Sin perjuicio de lo anterior, las Comercializadora/s podrá actualizar anualmente los precios en base al IPC interanual correspondiente al mes de noviembre del año anterior.
En todos los casos señalados en esta Condición General la/s Comercializadora/s comunicará las actualizaciones de precios por escrito al Cliente para que éste pueda manifestar su disconformidad de acuerdo con lo establecido en la cláusula 4".
A su vez, la Condición General 4ª dice:
"La/s Comercializadora/s comunicará por escrito cualquier modificación contractual al Cliente a fin de que éste pueda manifestar su disconformidad en plazo de 15 días naturales comunicando su voluntad de resolver el contrato, sin coste alguno, en cuyo caso, si desea mantener el suministro deberá contratarlo con otra Comercializadora. Las modificaciones se entenderán tácitamente aceptadas en el plazo de 15 días naturales desde la comunicación al cliente".
II. Decisión de la Sala.
A la luz de lo que antecede resulta inexcusable estimar la demanda de anulación. La ratio decidendidel Laudo es a todas luces arbitraria, pues contraviene un derecho básico del consumidor, consagrado en normas imperativas del DUE y en el TRLGDCYU, su derecho a ser informado, tal y como es entendido ese derecho por jurisprudencia conteste del TJUE. Es más, incluso, como acabamos de reseñar, la ratio decidendidel Laudo ignora las terminantes previsiones del propio condicionado general suscrito por la suministradora y el reclamante.

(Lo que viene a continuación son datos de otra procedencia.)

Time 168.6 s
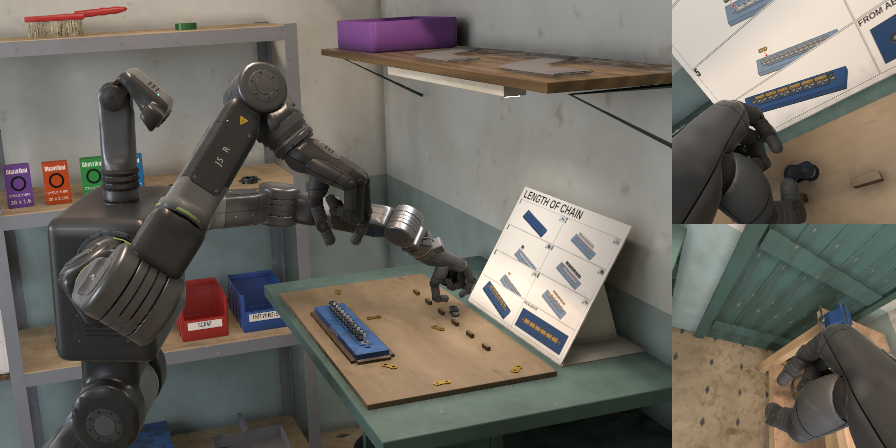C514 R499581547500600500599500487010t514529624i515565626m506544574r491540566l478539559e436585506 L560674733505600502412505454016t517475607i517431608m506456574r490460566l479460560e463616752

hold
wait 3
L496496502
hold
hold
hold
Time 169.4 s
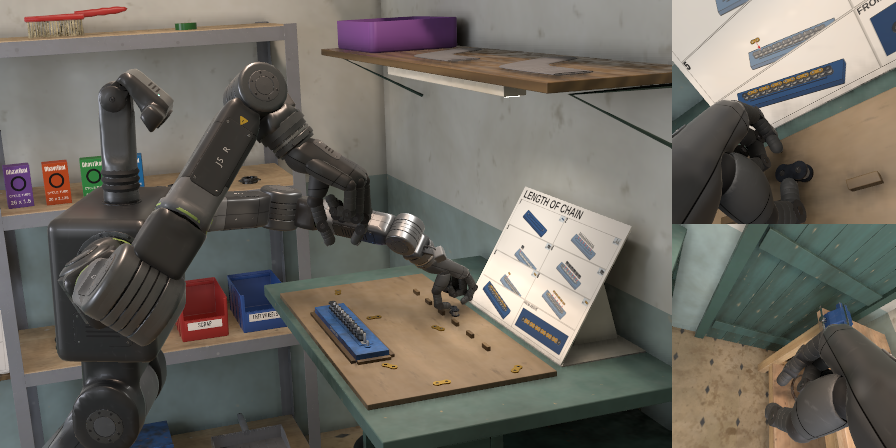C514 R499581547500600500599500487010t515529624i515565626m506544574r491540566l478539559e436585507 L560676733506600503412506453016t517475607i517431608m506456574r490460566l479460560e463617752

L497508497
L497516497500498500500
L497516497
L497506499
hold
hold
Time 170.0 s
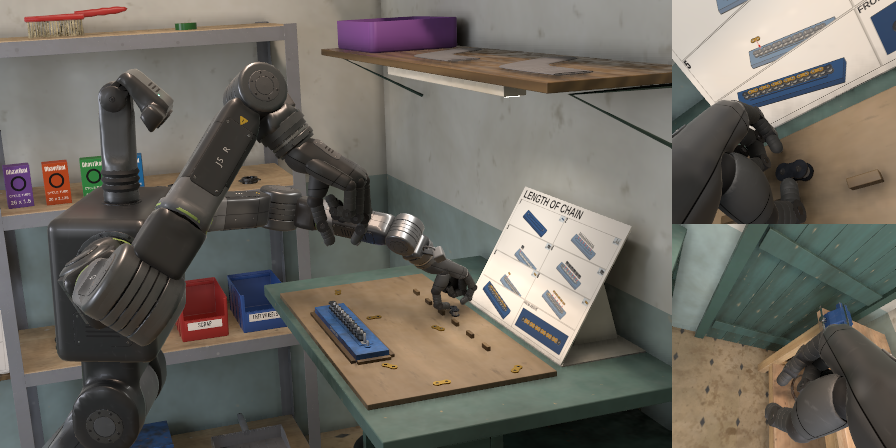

El Laudo toma su decisión de desestimar la pretensión del reclamante por una única razón, a saber: que, como se trata de repercutir un precio regulado -extremo que nadie discute-, no es necesario informar al respecto... Motivación manifiestamente insostenible en Derecho e igualmente contraventora, sin necesidad de elucubración alguna, de lo expresamente pactado en las CG asumidas por las partes. Esto es tan evidente que basta reseñar, a modo de ejemplo, que, con un entendimiento semejante al que postula el Laudo, queda reducido a la nada el derecho del consumidor a resolver el contrato sin coste alguno antes de que se le repercuta el precio regulado en su factura, bien para rescindir el suministro, bien para contratarlo con otra compañía... Y máxime tratándose de un coste regulado de nueva creación, que ni siquiera es mencionado entre los ejemplos que se citan en el condicionado general...
No entra el Laudo a analizar si TOTAL informó por escrito o no al reclamante una vez aprobado e implementado el "tope de gas". Nada dice el Laudo al respecto, y nada tiene que ponderar esta Sala sobre una valoración probatoria que el Colegio Arbitral no ha efectuado y que, por tanto, no se constituye en ratio de su decisión. Lo mismo cabe decir del hecho, también constatable, de que el Laudo no examina en absoluto si la repercusión sobre el cliente final de ese precio regulado era facultativa o no para la empresa suministradora. Lo esencial, lo determinante de la anulación que decretamos es que la ratio decidendidel Laudo, sin discusión posible, resulta arbitraria por contravenir el derecho básico del consumidor a ser informado con la debida transparencia, tal y como es afirmado categóricamente ese derecho por el TRLGDCYS y por normas igualmente imperativas de la Unión Europea -integrantes del orden público de la UE-, cuyo sentido y alcance efectivos vienen a su vez determinados por una exégesis clara y conteste del TJUE.
El motivo y, con él, la demanda de anulación son estimados.
QUINTO.Estimada íntegramente la demanda, procede, conforme al artículo 394.1 de la Ley de Enjuiciamiento Civil, imponer a la mercantil demandada las costas causadas en este procedimiento.